First Published: January 29, 2020

David Emmanuel Carlsson was a pastor, youth leader, conference president, Bible teacher, and author.

Early Life and Education

David Emmanuel Carlsson was born on July 8, 1897, in Kumla, Nerike province, Sweden. His parents, who were originally Baptists, became Seventh-day Adventists around 1900. David Carlsson was born into a region of Sweden that was impacted by the great spiritual revival of the late 1800s. In this region, in the 1840s, child preachers proclaimed the coming judgment. Baptists had successfully acquired a strong presence in the entire area by provoking strict dissenter laws. It was also in this region that Adventism started in Sweden in 1880. Nyhyttan Mission School opened here in 1898.

David was baptized on May 1, 1914, by Charles Kahlström in Lindesberg. He started his pastoral studies late (1924-1928) and somewhat reluctantly. He had trained as a furniture maker in his father’s trade, which helped him pay his way through school. Poverty was still a constant companion. He had to sleep on the ground behind the pulpit in the meeting tent during his first evangelistic task as a tent warden assisting experienced pastors in their summer campaigns.
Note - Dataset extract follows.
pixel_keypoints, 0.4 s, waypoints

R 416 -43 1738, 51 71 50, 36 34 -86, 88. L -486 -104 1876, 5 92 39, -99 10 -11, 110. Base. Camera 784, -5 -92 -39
Marriage, Ordination, and Ministry

David’s first field of responsibility was in South Sweden (Skåne province), where he worked on his own in several places. In 1934, he married Carin Gille, a Bible worker, and together they founded Växjö Church between the years 1934 and 1936. Their four children all served the church during their active years: Birgitta Kazen served as a teacher and missionary to Sierra Leone and Ethiopia with her husband, who was a surgeon, between 1976 and 2002; Kerstin Christiansen as a church elder and as a teacher at the Adventist Junior College, Ekebyholmsskolan, Sweden, for a number of years; and Hans Gille and Lars Gille both as pastors in the Swedish Union.1 They were to serve the Adventist church faithfully the rest of their lives.2

At his ordination in 1937, Pastor David Carlsson expressed his utter awe and humility facing such a great calling.3 This awe stayed with him. He never sought higher offices but was repeatedly elected to such offices over the years. Pastor Carlsson was a home missionary secretary of the South Swedish Conference (1936); youth leader, home missionary secretary, and Sabbath school secretary of the East-Nordic Union for the countries of Finland and Sweden (1937-1944); president of the North Swedish Conference (1944-1950); youth leader of the East Nordic Union (1950-1955); chaplain of Hultafors Sanatorium (1955-1959); senior pastor at Gothenburg (1959-1962) and Stockholm (1962-1965); pastor and Bible teacher at Ekebyholmsskolan (1965-1968); and, while in retirement, pastor at Uppsala, Örebro (1969-1973).4 Most of the administrative offices he held also had a pastoral responsibility for a local church with a substantial membership.

Temperance, Writing, and Pathfinder Work

Pastor Carlsson, at some point, started a temperance society (Svenska Nykterhetsförbundet). He collected and produced temperance material that could be used to reach people outside the church.5

Pastor Carlsson was also a prolific writer. His notebook filled with all his assignments between 1933 and the 1970s is a silent witness to his diligence and theology. For example, his notebook documents his work as a union youth leader in 1951, when he used Finland’s public transportation for three weeks to attend “Week of Prayer” meetings and preach every day at a new place. Some of the sermons he repeated were “Blessed Narrow Way,” “Our Home,” “Spirit, Water, Blood,” “Believe in God,” “The Love of God,” “Salvation of Sinners,” “Arise, Shine,” and, his most frequently repeated sermon, “The Love of God.”6

This gospel emphasis was no doubt what was needed in a war-torn Finland. Pastor Carlsson’s task was not to preach of the beasts and terrors of the last days of earth. He was no soul-winning mega-evangelist. He was a soul-keeper who instilled hope and God’s love in the churches, especially through his lifelong and creative youth work. Encouragement, care, and comfort were the key words in his theology.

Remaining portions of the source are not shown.